Personyze’s standard recommendation algorithms learn cross-sell relationships from aggregate purchase data — “people who bought X also bought Y.” That works beautifully for established catalogs with rich purchase history, but it has two limits: brand-new products without sales data, and curated bundles where you (the merchant) know better than the data does.
Managed Upselling and Cross-selling is the answer: you upload your own curated product-to-product relationships, and Personyze uses those instead of (or in addition to) the auto-learned ones.
When managed cross-sell is the right fit
- New product launches — no aggregate data exists yet, but you know what should pair with the new SKU.
- Strategic bundling — you want to push specific accessory pairings (“iPhone 15 + this case + this charger”) regardless of what the data alone would surface.
- Margin optimization — your highest-margin accessories should go with high-volume products, even if other items are technically more popular.
- Editorial picks — your merchandising team knows the lifestyle pairings that aggregate data misses (camera + lens + bag combos).

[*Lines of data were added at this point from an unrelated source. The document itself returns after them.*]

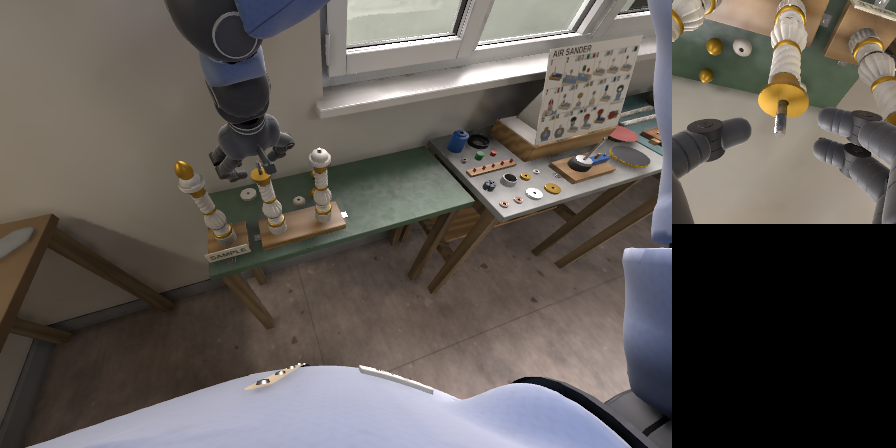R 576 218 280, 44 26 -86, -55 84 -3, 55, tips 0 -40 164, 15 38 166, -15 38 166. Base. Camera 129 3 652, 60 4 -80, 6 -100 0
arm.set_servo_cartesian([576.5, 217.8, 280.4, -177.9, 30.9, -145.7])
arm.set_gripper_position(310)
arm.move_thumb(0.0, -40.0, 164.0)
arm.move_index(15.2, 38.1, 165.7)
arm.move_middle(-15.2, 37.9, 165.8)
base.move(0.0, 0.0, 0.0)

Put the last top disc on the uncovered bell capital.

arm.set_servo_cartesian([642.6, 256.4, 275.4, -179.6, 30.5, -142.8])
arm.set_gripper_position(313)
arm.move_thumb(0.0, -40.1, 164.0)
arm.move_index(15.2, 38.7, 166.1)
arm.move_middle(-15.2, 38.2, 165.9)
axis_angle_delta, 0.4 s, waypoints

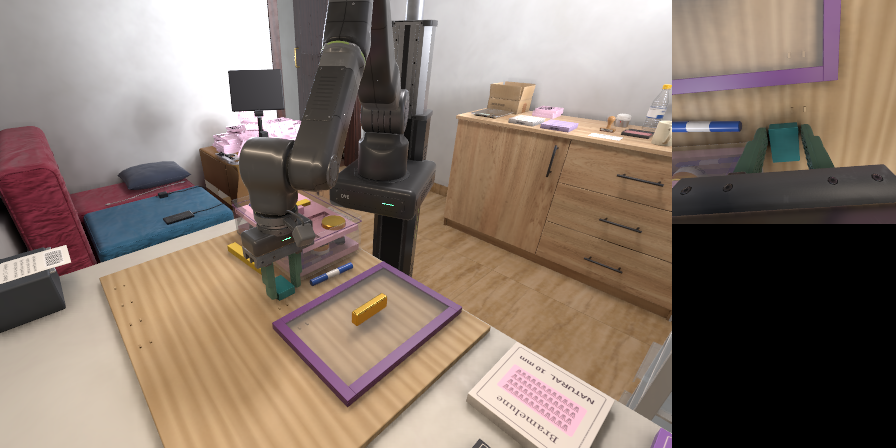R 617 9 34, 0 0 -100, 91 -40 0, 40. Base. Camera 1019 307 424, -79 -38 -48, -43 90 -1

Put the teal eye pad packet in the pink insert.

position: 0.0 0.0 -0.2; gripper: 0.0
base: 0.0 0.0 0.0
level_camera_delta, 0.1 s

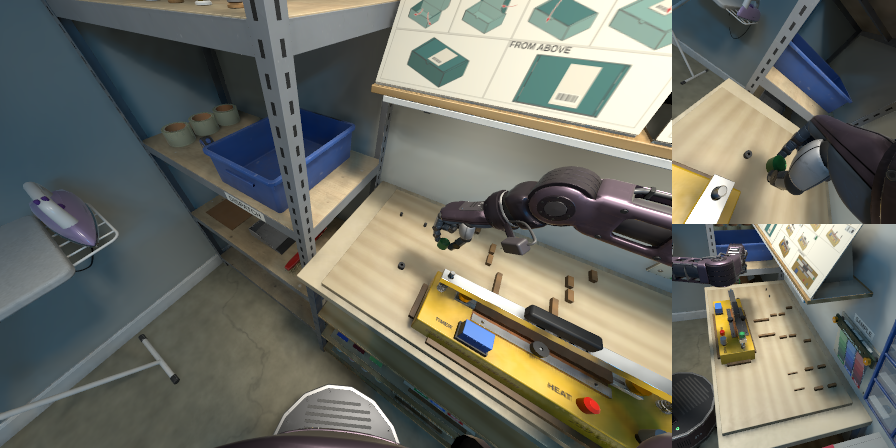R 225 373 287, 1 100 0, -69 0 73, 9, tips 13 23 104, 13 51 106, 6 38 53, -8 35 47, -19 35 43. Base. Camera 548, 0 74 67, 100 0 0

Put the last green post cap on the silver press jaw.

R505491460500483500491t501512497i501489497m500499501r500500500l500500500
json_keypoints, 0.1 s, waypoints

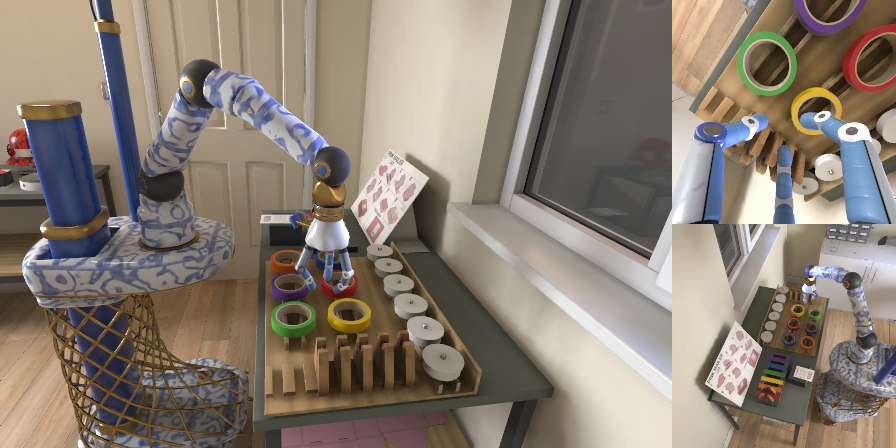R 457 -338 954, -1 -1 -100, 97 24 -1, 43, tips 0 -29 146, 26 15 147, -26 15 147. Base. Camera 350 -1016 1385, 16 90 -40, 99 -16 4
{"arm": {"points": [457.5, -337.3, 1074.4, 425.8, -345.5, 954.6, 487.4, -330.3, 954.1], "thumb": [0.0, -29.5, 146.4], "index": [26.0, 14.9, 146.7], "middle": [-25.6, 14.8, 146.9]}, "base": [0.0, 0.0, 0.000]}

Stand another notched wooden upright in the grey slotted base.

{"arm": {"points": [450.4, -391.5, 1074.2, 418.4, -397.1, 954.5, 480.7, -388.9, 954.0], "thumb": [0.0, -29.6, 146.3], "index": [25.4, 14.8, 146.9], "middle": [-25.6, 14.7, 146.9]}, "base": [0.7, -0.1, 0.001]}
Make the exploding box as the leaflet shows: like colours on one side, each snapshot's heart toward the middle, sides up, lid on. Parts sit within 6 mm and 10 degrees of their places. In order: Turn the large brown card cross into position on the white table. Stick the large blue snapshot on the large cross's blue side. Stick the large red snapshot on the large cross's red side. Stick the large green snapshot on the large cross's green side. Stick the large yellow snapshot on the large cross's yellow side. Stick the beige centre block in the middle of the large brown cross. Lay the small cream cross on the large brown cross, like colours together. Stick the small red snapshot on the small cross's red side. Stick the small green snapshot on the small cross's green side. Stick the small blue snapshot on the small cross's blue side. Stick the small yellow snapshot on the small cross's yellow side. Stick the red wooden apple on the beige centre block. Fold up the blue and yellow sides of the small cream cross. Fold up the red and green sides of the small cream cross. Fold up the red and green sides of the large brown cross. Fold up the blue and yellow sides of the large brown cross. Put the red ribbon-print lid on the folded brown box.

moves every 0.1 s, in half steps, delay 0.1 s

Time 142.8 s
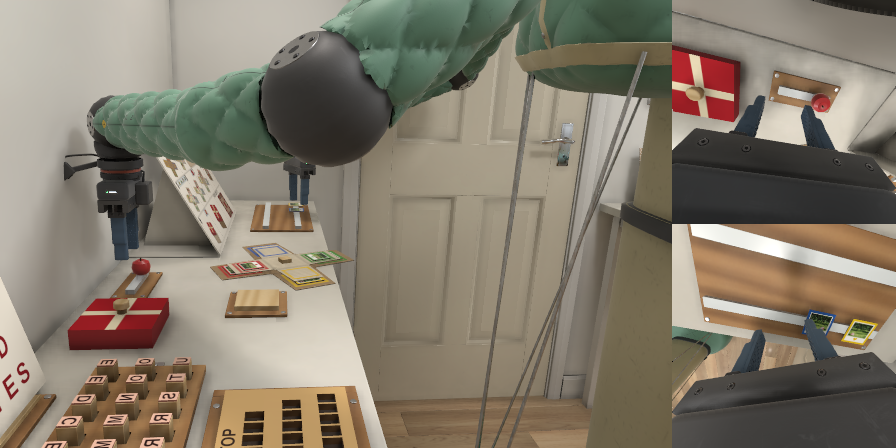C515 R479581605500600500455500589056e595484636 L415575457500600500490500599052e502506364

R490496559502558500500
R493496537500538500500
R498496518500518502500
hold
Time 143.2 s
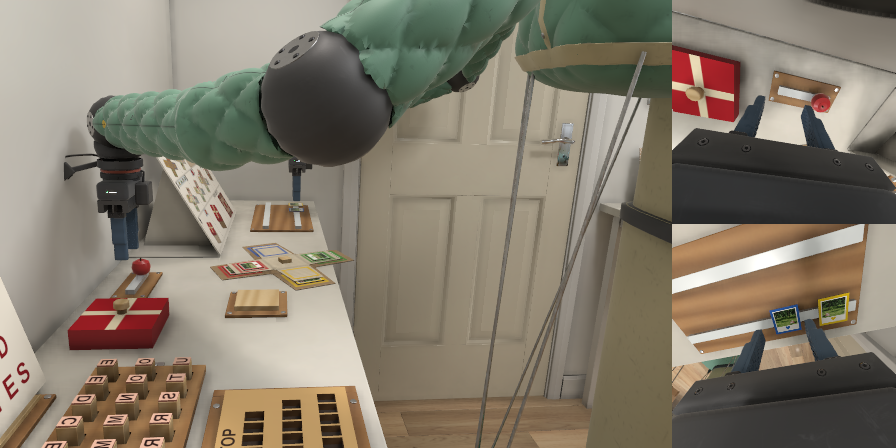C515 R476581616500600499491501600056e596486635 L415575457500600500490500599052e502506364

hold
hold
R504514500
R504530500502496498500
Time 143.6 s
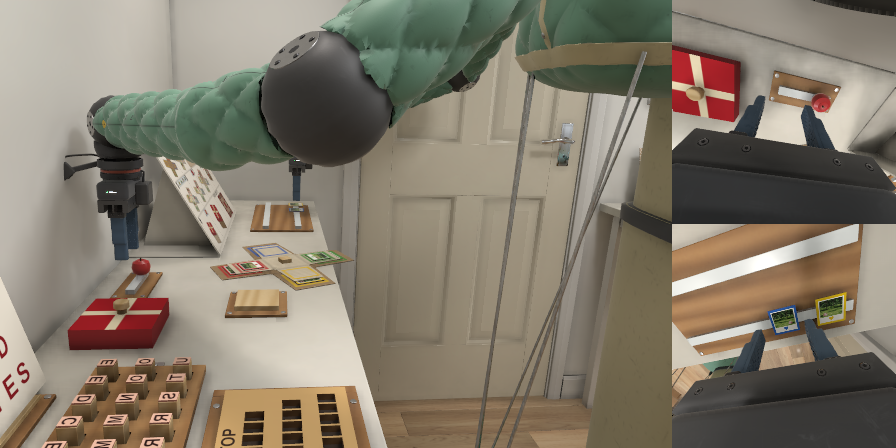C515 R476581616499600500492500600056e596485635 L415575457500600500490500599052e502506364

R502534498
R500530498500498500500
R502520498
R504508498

- Fallback for sparse-data products — use managed cross-sell as the fallback algorithm when crowd-based recommendations come back empty.
Data format
The relationships are uploaded as a simple two-column structure:
| Subject (main product ID) | Linked (cross-sell product ID) |
|---|---|
| iphone-15 | case-clear-15 |
| iphone-15 | charger-magsafe |
| iphone-15 | headphones-airpods |
| iphone-15-pro | case-clear-15 |
| iphone-15-pro | charger-magsafe |
The same partner ID can be linked to multiple subjects — a charger or a case can be a cross-sell for many phones. There’s no limit on how many cross-sells a single subject product can have, but in widgets you’ll typically display 3–5.
Three ways to upload
Configure all three under Settings → Products Catalog → Cross-sell / Upsell Data. After upload, Personyze shows a preview so you can verify the data parsed correctly.
Using managed data in widgets
Once the relationships are uploaded, the Managed Cross-Sell and Managed Upsell options appear in any recommendation widget’s algorithm picker. Select either as the primary algorithm — Personyze will surface the linked products for whatever the trigger product is.
Common usage patterns:
- Product page widget — “Frequently paired with this” → managed cross-sell with the current product as trigger.

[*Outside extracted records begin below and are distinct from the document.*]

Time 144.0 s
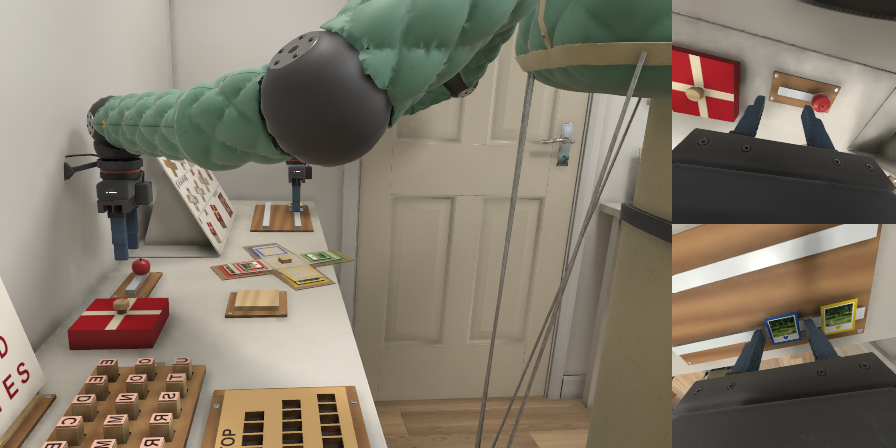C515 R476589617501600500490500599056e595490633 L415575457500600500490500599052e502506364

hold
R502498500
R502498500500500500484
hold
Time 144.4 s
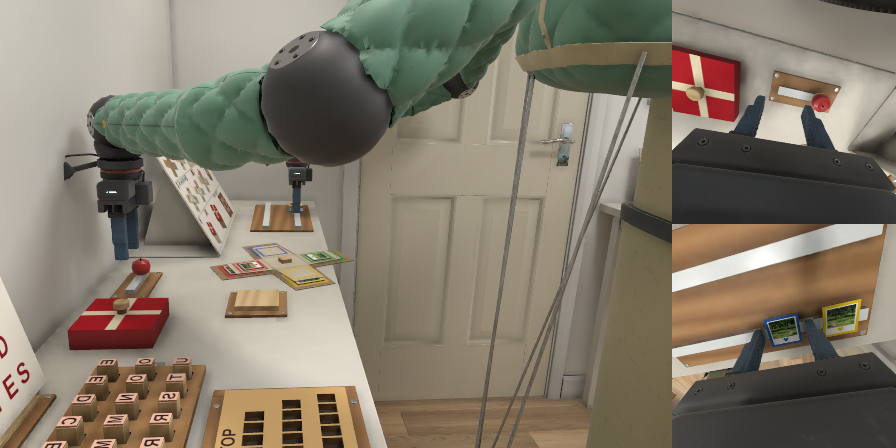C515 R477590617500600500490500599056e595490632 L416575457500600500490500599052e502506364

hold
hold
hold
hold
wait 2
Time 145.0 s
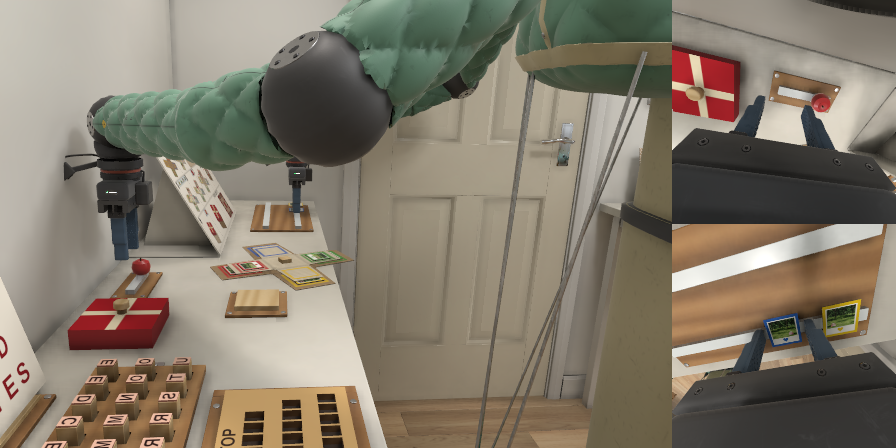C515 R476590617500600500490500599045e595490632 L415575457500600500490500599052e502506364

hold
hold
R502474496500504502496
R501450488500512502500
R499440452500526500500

- Cart widget — “Complete your setup” → managed cross-sell triggered by whatever’s in cart.
- Email recommendation — order confirmation email shows accessories for the products just purchased.
- Fallback role — set “managed cross-sell” as the fallback for a “frequently bought together” widget so new products without aggregate data still get strong recommendations.
Best practices
- Mix curated with auto-learned. Use managed data for hero products and strategic pairings, let auto-learned cross-sells handle the long tail.

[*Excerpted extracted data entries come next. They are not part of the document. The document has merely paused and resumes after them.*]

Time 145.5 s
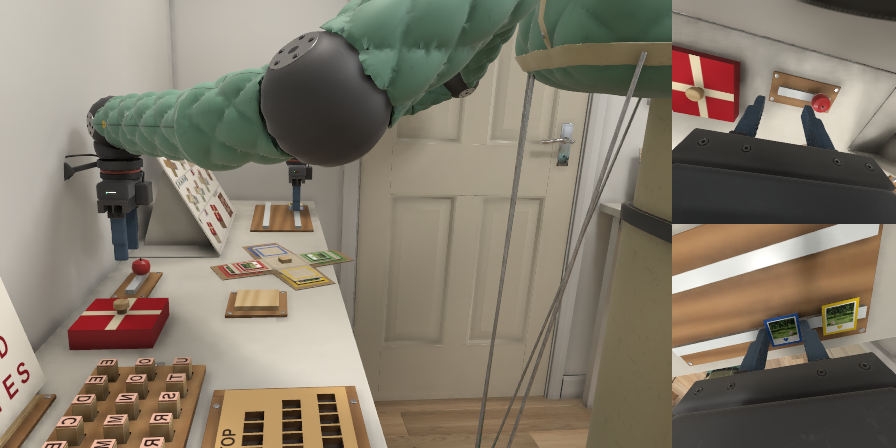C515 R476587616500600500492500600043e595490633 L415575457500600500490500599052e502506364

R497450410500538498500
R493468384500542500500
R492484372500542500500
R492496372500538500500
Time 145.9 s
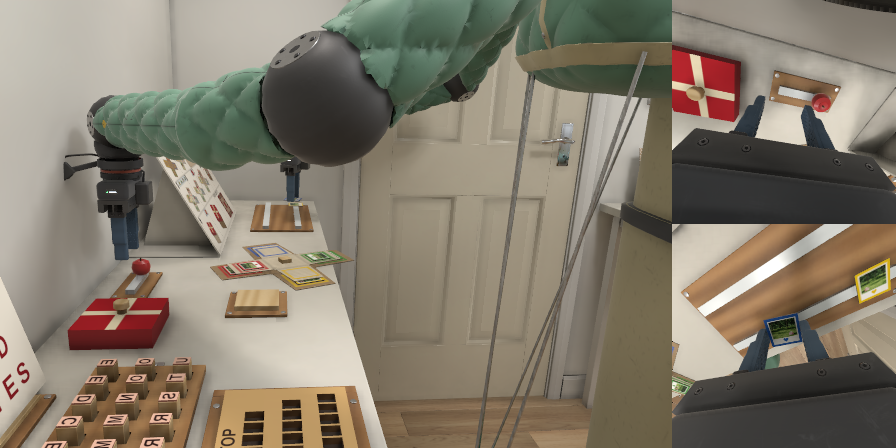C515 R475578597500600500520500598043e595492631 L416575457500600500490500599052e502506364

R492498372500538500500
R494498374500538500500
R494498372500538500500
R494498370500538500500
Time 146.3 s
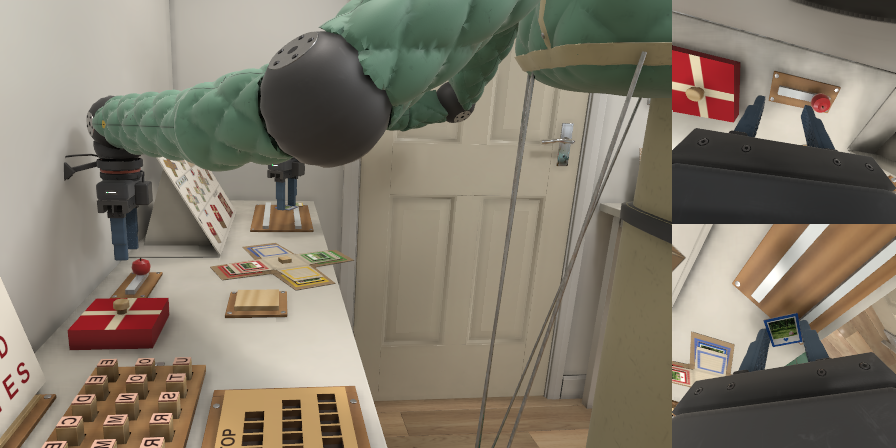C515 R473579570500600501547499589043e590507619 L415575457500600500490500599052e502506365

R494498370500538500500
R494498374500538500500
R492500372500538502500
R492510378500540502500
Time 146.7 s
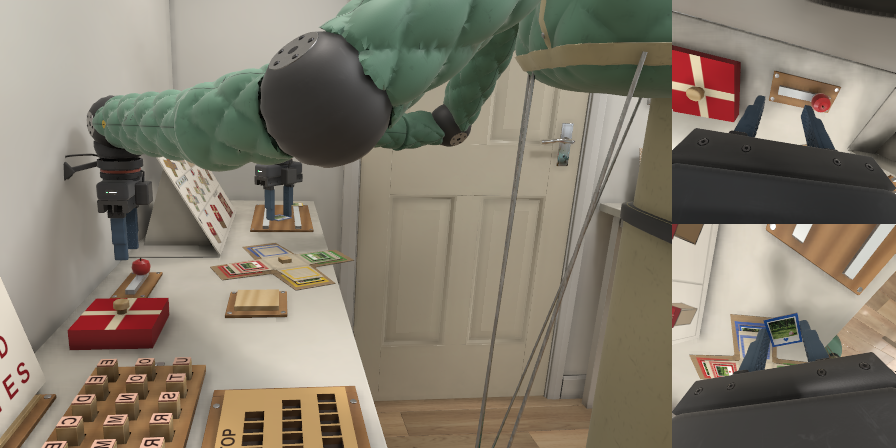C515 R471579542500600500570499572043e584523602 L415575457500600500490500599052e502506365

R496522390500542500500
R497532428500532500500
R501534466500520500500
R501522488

- Refresh regularly. Old SKUs come back to haunt you when they show up as cross-sells for current products. Sync at least monthly.
- Audit emptys. If a subject has no linked products in your data, the widget falls back. Check the preview after each upload to spot SKUs that lost their pairings.
- A/B test against aggregate. Run managed cross-sell against auto-learned cross-sell for the same trigger products — see which produces better conversion before committing to one approach catalog-wide.